Em sabatina no “Jornal Nacional”, Caiado evita respostas

Em diversos momentos, Caiado prosseguiu com suas respostas mesmo após as intervenções dos entrevistadores
Reprodução de vídeo

O candidato à Presidência da República Ronaldo Caiado (PSD) foi o segundo presidenciável a participar, na noite desta terça-feira (25), da série de sabatinas promovida pela TV Globo. Durante a entrevista, o ex-governador de Goiás evitou aprofundar respostas sobre temas considerados sensíveis, não detalhou propostas para a economia e buscou se apresentar como uma alternativa de terceira via na disputa presidencial.

Caiado também defendeu uma proposta de “anistia ampla, geral e irrestrita” para os condenados pelos atos de 8 de janeiro, como forma de contribuir para a pacificação do país.

A entrevista foi marcada ainda por cerca de 40 interrupções ou tentativas de interrupção feitas pelos jornalistas Renata Vasconcellos e César Tralli. Em diversos momentos, Caiado prosseguiu com suas respostas mesmo após as intervenções dos entrevistadores.

A sabatina começou com César Tralli questionando Ronaldo Caiado sobre a possibilidade de um projeto de anistia para os envolvidos nos atos de 8 de janeiro e para o ex-presidente Jair Bolsonaro (PL), que cumpre pena de 27 anos e três meses de prisão em regime domiciliar.

Caiado não respondeu diretamente à pergunta.
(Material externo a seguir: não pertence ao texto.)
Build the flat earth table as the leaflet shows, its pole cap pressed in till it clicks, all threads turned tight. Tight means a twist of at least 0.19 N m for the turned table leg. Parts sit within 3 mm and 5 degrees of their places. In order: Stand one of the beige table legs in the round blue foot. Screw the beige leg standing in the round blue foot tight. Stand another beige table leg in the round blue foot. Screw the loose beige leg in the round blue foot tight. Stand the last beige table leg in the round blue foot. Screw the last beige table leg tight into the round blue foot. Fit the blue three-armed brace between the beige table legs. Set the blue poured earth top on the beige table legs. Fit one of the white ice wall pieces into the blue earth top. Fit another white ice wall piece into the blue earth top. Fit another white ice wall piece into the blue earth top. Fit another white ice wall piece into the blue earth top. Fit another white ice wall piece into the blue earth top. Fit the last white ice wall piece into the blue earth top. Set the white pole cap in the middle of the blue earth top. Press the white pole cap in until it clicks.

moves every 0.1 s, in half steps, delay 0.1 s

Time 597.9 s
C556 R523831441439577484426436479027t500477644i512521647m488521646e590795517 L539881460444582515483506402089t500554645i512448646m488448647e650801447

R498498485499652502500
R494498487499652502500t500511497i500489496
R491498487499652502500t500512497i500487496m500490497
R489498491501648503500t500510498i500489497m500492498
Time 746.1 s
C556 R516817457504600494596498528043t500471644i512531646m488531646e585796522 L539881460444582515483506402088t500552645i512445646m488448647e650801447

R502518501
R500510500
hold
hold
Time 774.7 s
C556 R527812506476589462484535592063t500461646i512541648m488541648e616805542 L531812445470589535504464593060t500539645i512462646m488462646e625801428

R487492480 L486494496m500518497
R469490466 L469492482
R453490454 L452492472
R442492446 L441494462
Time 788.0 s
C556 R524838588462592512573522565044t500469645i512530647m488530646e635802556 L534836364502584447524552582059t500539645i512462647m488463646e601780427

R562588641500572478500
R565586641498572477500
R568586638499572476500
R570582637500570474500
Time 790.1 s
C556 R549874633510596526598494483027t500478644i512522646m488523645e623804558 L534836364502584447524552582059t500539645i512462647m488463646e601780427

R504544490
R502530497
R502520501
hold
O candidato afirmou que, caso eleito, terá a responsabilidade de conduzir o debate sobre uma eventual anistia e destacou seu compromisso com a democracia. Segundo ele, o Brasil precisa superar o clima de polarização e evitar que o conflito político se transforme em um ciclo permanente de confronto.

“Eu quero dizer nesse momento é que nós precisamos acabar com essa polarização, temos que pacificar o País. Ninguém aguenta mais essa situação”, afirmou.

Na sequência, Caiado declarou que pretende encaminhar ao Congresso Nacional um projeto de “anistia geral e ampla” para os condenados pelos atos de 8 de janeiro. Ao defender a proposta, comparou a situação de Bolsonaro à de Luiz Inácio Lula da Silva, afirmando que o Supremo Tribunal Federal (STF) teria concedido uma medida semelhante ao atual presidente.

A comparação, porém, é juridicamente incorreta. As condenações de Lula nos casos relacionados à Operação Lava Jato foram anuladas pelo STF porque a Corte entendeu que a 13ª Vara Federal de Curitiba não era o foro competente para julgar os processos. Posteriormente, o Supremo também reconheceu a parcialidade do então juiz Sergio Moro no caso do tríplex do Guarujá. As decisões restabeleceram os direitos políticos de Lula, mas não representaram uma anistia.

Ao defender sua proposta, Caiado afirmou que pretende utilizar o Congresso como caminho para buscar uma solução política para os condenados e, segundo ele, contribuir para a pacificação do país.